3.4.2 MVC: structure for complex domains
MVC controllers suit domains with deep validation pipelines, rich routing conventions, and many actions sharing filters. Choose MVC when the domain warrants the ceremony.
3.4.3 Problem Details
For both paradigms, return RFC 9457 Problem Details for consistent, machine-readable error responses:
app.UseExceptionHandler(errorApp => {
errorApp.Run(async context => {
var problem = new ProblemDetails {
Status = 500,
Title = "An unexpected error occurred",
Detail = "Please contact support with the trace ID."
};
context.Response.ContentType = "application/problem+json";
await context.Response.WriteAsJsonAsync(problem);
});
});
3.5 Code smells → refactor
3.5.1 Smell: 1,500-line AddServices
Refactor: Split into feature modules with Scrutor scanning:
builder.Services.AddOrders();
builder.Services.AddPayments();
builder.Services.AddReporting();
3.5.2 Smell: Sync-over-async during startup
Symptom: .Result or .Wait() in constructors, blocking thread pool threads.
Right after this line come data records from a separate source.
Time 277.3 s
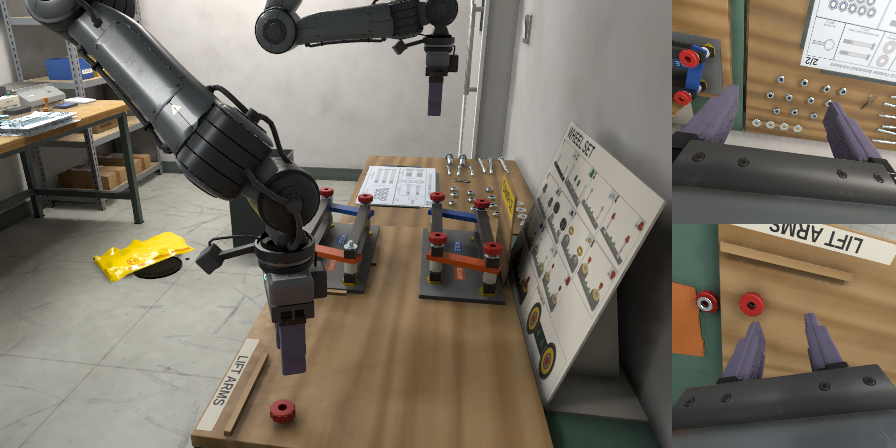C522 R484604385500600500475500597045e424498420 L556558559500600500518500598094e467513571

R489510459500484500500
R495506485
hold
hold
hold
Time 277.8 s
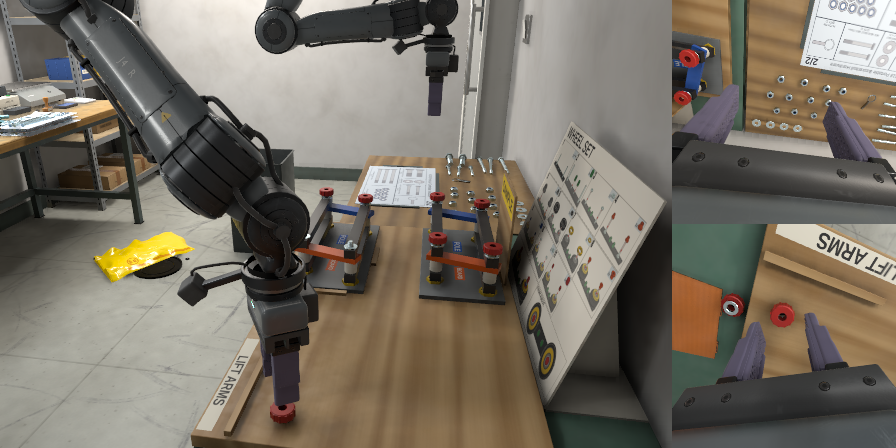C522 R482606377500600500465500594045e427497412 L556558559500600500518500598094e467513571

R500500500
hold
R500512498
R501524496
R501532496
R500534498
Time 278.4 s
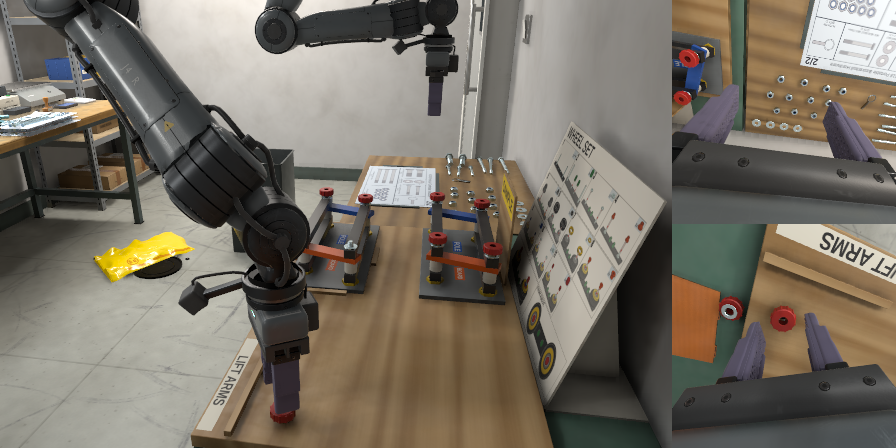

Refactor: Move initialization to an IHostedService or startup initializer.
4 Backpressure and streaming pipelines that don’t melt down
4.1 Why backpressure matters
Cloud-native services don’t fail because of slow code — they fail because they accept more work than they can handle. Without limits: memory spikes from unbounded queues, thread starvation, and latency outliers that kill tail performance.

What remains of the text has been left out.